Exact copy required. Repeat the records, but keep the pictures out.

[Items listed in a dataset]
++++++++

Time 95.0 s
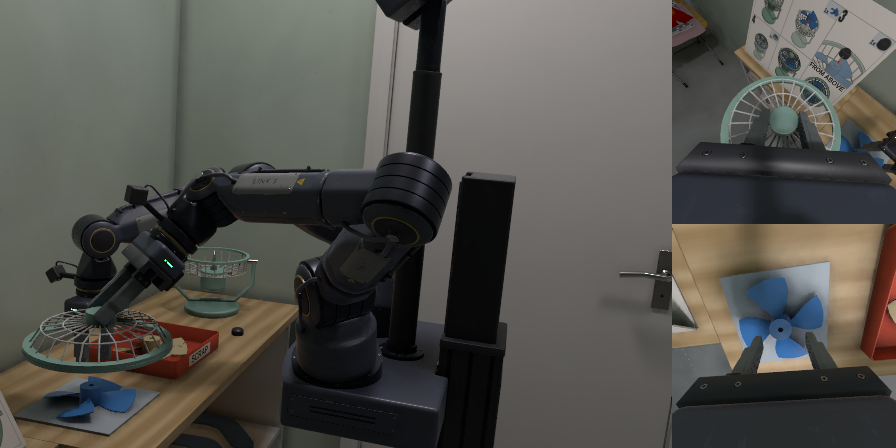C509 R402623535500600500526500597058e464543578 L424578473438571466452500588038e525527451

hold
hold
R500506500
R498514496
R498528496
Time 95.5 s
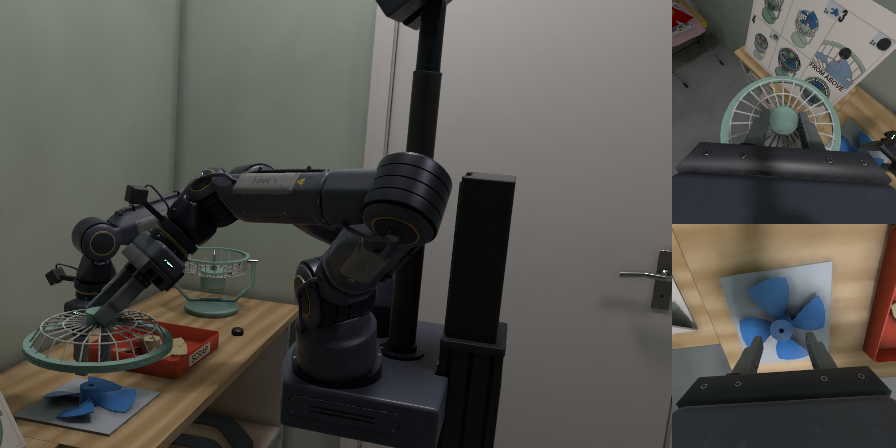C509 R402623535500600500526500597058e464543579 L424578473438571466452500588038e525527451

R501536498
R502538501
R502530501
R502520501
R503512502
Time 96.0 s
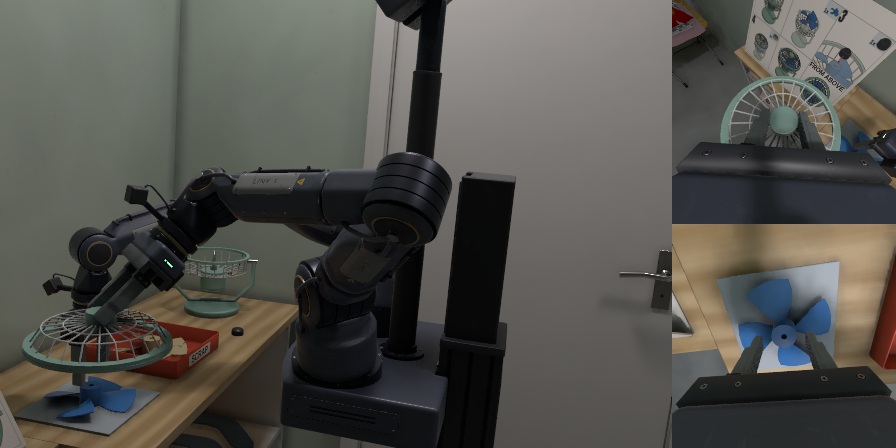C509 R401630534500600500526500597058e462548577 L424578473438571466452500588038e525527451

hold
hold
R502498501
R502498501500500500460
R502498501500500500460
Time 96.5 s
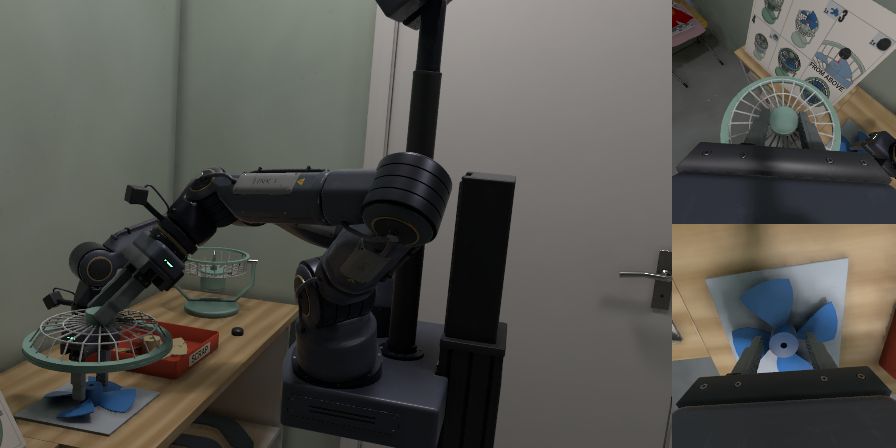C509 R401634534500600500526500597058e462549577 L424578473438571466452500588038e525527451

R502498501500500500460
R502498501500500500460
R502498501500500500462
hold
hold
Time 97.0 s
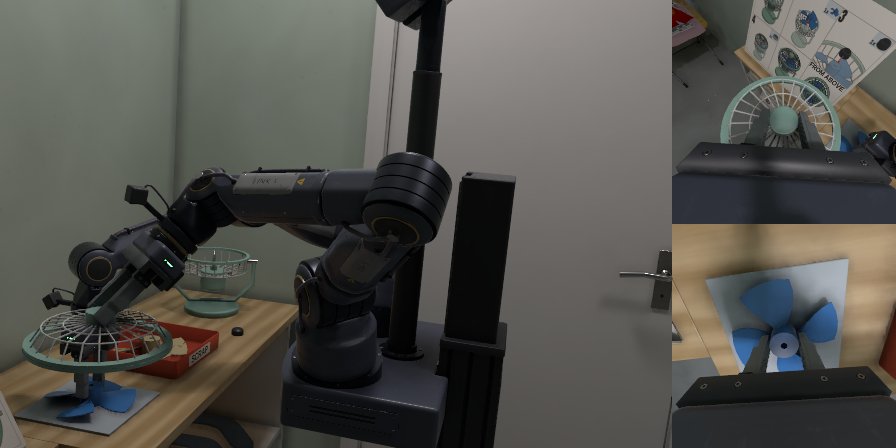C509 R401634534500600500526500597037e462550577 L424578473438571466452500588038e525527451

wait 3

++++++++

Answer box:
Time 95.0 s
C509 R402623535500600500526500597058e464543578 L424578473438571466452500588038e525527451

hold
hold
R500506500
R498514496
R498528496
Time 95.5 s
C509 R402623535500600500526500597058e464543579 L424578473438571466452500588038e525527451

R501536498
R502538501
R502530501
R502520501
R503512502
Time 96.0 s
C509 R401630534500600500526500597058e462548577 L424578473438571466452500588038e525527451

hold
hold
R502498501
R502498501500500500460
R502498501500500500460
Time 96.5 s
C509 R401634534500600500526500597058e462549577 L424578473438571466452500588038e525527451

R502498501500500500460
R502498501500500500460
R502498501500500500462
hold
hold
Time 97.0 s
C509 R401634534500600500526500597037e462550577 L424578473438571466452500588038e525527451

wait 3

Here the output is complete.